Beliau meninggalkan banyak karangan yang bukunya bisa didapat di maktabah Dar Jawami'ul Kalim di damping masjidnya, sebagian daripada karangannya seperti:

  1. Diwan al-Ja'fari (12 juz)
  2. Assirah an-Nabawiyah al-Muhammadiyah
  3. Asrar as-Shiam
  4. Al-Burdah al-Hasaniyah wal Husainiyah
  5. Raudhatul Qulub wal Arwah
  6. Minbarul Azhar
  7. Kanzussa'adah
  8. Al-Arbain al-Ja'fariyah
  9. Durusul Jumuah
  10. Risalah fil Hajj wal Umrah
  11. Mufidatul Awam, dll.

Keramat

Beliau memiliki beberapa karamah sebagaimana banyak diceritakan oleh beberapa masyayikh. Begitu juga diceritakan di kitab-kitab tarjamah beliau.

Karena pembahasan karamah beliau akan memperpanjang kisah hidupnya di coretan kecil ini, maka cukuplah satu karamat yang dikatakan para masyayikh sekarang, "Bahwasanya menyebarnya ilmu dan tarekat yang beliau ajarkan hingga kini adalah salah satu daripada keramat yang dapat kita rasakan hingga kini".

Wafat

Beliau wafat pada sore hari Senin, 18 Jumadil Ula 1399 H. atau bertepatan pada 16 April 1979 M, disalatkan di Masjid al-Azhar dan dimakamkan disamping masjidnya.

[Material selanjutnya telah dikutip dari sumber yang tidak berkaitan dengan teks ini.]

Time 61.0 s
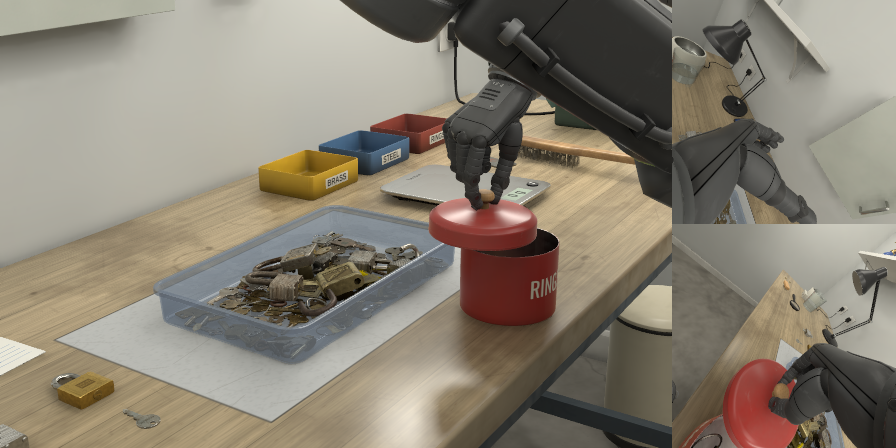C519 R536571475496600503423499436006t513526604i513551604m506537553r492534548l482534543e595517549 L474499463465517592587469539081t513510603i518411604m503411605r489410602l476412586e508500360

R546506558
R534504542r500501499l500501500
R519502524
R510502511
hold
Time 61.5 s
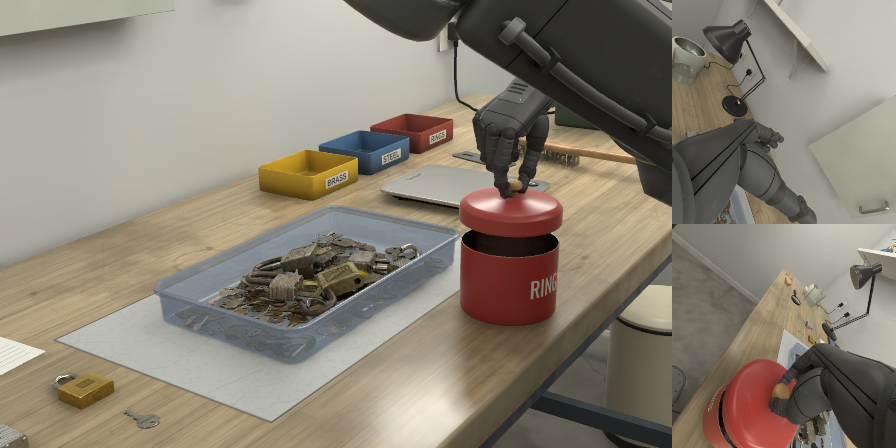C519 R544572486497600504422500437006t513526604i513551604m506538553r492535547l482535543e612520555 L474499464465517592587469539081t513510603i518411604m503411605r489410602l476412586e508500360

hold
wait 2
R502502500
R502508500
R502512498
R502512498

Berseberangan dengan terminal bus Al-Darrasah.[]


Al-Hay Al-Asyir, Sabtu, 31 Agustus 2019
Penulis: Amirul Mukminin


Sumber pustaka:

  • Al-Kanzussari fi Manaqibil Ja'fari
  • Quthuf min Sirah Sidi Syekh Shalih al-Ja'fari
  • dan Darsul Jumuah.

Aktivis Sarkub yang berasal dari Jambi, Sumatera. Sekarang sedang mengambil strata 1, jurusan Tafsir di fakultas Ushuluddin, Universitas al-Azhar, Kairo.